Given the disproportionate impact that COVID-19 has on older adults in terms of death and lasting disability, and the impact of common aging-related comorbidities like diabetes and cardiovascular disease, Buck Institute professor and practicing geriatrician John Newman, MD, PhD, can make a compelling argument that those infected with the SARS-CoV2 virus are suffering from an aging-related disease, no matter how old they are when they get infected. In a review published in Med, a Cell Press journal, Newman and a consortium of colleagues encourage researchers studying aging, metabolism, and immunity to turn their attention to ketone bodies, which are being widely studied for their roles in aging and aging-related diseases. The research team views ketone bodies as a possible therapeutic against COVID-19, seasonal flu and other respiratory infections.
Ketone bodies are compounds naturally produced during fat metabolism. They provide energy to cells and can also reprogram cellular functions. Eating a ketogenic diet — which is high fat, low protein, and low carbohydrates — ramps up the production of the primary ketone beta-hydroxybutyrate acid (BHB).
While the purported and reported benefits of eating the strictly controlled diet have made ketogenic-related food products and supplements wildly popular, Newman, senior author of the review, is quick to point out that there is much unknown about the biology of BHB and the physiology of how it impacts various systems in the body. “I want to be clear that there is no evidence that a ketogenic diet is protective in any way against COVID-19,” he said. “In fact there may be instances where BHB could promote viral replication of SARS-CoV2, the specific virus that causes the disease. But given the promise that BHB shows against many of the age-related risk factors for COVID-19 such as heart disease and diabetes we want to take advantage of this unique opportunity to bring geroscience to the fight against COVID-19. “
Small clinical trials in humans have shown proof-of-concept that BHB can improve cardiac function in those with heart failure and improve key aspects of cognitive health. In the laboratory setting BHB shows promise against type 2 diabetes and dampens harmful inflammation. Elevation of blood ketones has been shown to be broadly protective against hypoxia-related tissue damage, which occurs in severe respiratory infections. Doctors at Johns Hopkins University plan on testing a ketogenic diet on a small group of intubated patients suffering from COVID-19. The hope is that the diet will improve oxygen exchange, reduce the duration of time on ventilators and perhaps most importantly, reduce the systemic inflammation that leads to the cytokine storm that often proceeds the development of acute respiratory distress syndrome.

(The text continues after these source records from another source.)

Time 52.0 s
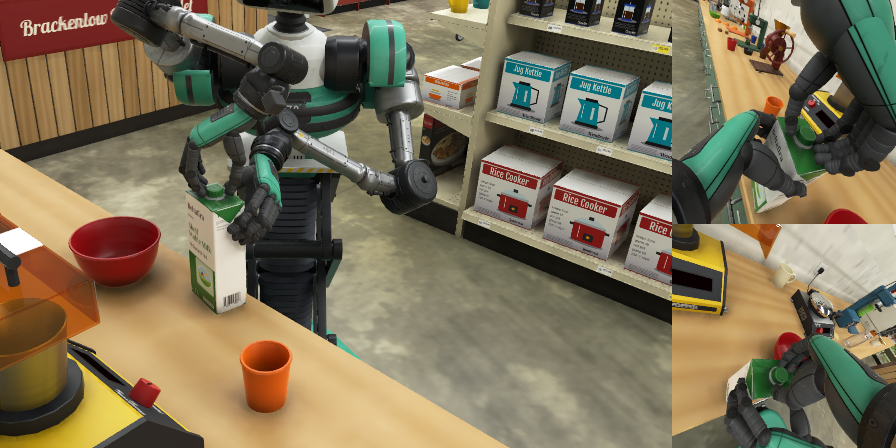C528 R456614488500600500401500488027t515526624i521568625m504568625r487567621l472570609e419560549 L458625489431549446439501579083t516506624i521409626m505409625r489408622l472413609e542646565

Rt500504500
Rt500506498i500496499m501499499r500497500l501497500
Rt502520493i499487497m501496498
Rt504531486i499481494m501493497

“Basic research shows that BHB directly inhibits the activation of the pro-inflammatory pathway NLRP3, which is central to the disease pathogenesis of COVID-19 and is a likely contributor to the cytokine storm,” said Brianna Stubbs, PhD, a Buck researcher with expertise in ketone biology and lead author of the review. “Understanding how BHB impacts innate immunity following infection is one of the key preclinical questions we hope researchers will be eager to tackle.”

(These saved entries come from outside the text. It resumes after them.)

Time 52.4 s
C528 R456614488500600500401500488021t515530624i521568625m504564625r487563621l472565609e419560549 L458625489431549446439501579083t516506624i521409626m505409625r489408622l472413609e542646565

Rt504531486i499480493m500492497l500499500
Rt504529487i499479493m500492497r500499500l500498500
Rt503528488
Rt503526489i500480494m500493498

“Dying is not the only bad outcome from COVID-19,” says Newman. “Some survivors are presenting with long-term severe memory impairments, extreme exhaustion and weakness from muscle wasting following an extended time in the hospital.” Pointing out the fact that BHB and other ketones act on multiple systems in the body, the authors are hoping for clinical studies that test ketone supplementation as a way to bolster muscle function and attenuate or avoid delirium among those who have been infected. Key preclinical and clinical questions are included in the review and are detailed at http://www.impactmetabolism.org.

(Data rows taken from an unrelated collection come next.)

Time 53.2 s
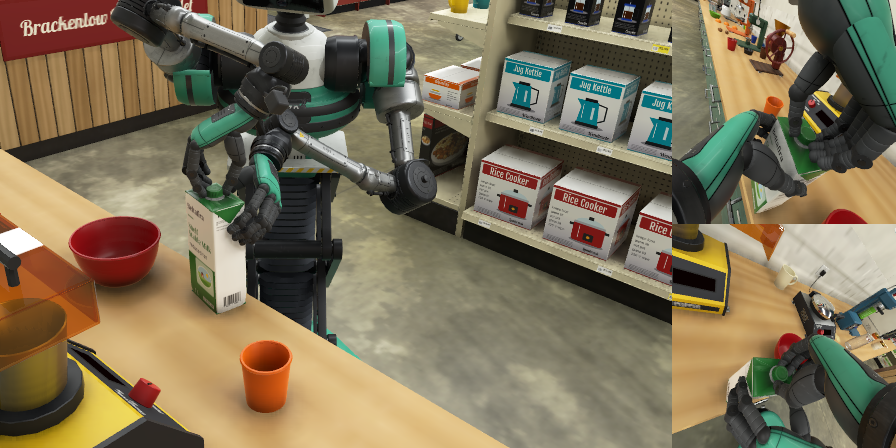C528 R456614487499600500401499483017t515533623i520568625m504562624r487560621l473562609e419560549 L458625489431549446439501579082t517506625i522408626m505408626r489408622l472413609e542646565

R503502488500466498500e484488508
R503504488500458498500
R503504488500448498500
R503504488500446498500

“Age-related risk factors are putting older adults at particular peril for COVID-19. Those that survive it, no matter what their age, can emerge with symptoms that are associated with aging,” said Newman. “Studying ketone bodies in this current environment not only holds promise in the fight against COVID-19, but the research is also likely to yield results that could help all of us live better longer in the absence of a pandemic.”
Other researchers involved in the study include Eric Verdin, President and CEO of the Buck Institute; Andrew P Koutnik, Institute for Human and Machine Cognition; Emily L. Goldberg, Department of Physiology, University of California, San Francisco (UCSF); Vaibhav Upadhyay, Division of Pulmonary, Critical Care, Allergy and Sleep Medicine, UCSF; and Peter J. Turnbaugh, Department of Microbiology and Immunology, UCSF.
This work was supported by NIH K08 AG048354, Buck Institute institutional funds, and NIH T32 HL007185.
John C. Newman and Eric Verdin are co-founders of and shareholders in BHB Therapeutics LTD., which is developing products relating to ketone bodies. Brianne J. Stubbs is a shareholder of HVMN Inc., which markets products relating to ketone bodies and of BHB Therapeutics Ltd. John C. Newman, Eric Verdin and Briana J. Stubbs are inventors on patents related to the use of ketone bodies. John C Newman is on the scientific advisory board of Virta Health, Inc. Eric Verdin is an advisor to Keto Fuel, Inc. Peter J. Turnbaugh is on the scientific advisory boards for Kaleido, Pendulum, Seres, and SNIPRbiome. All other authors declare no competing interests.